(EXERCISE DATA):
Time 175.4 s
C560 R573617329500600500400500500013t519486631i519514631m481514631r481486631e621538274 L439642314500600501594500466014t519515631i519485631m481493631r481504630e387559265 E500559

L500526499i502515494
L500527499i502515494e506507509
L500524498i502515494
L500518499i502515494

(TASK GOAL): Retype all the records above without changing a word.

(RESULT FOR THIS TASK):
Time 175.4 s
C560 R573617329500600500400500500013t519486631i519514631m481514631r481486631e621538274 L439642314500600501594500466014t519515631i519485631m481493631r481504630e387559265 E500559

L500526499i502515494
L500527499i502515494e506507509
L500524498i502515494
L500518499i502515494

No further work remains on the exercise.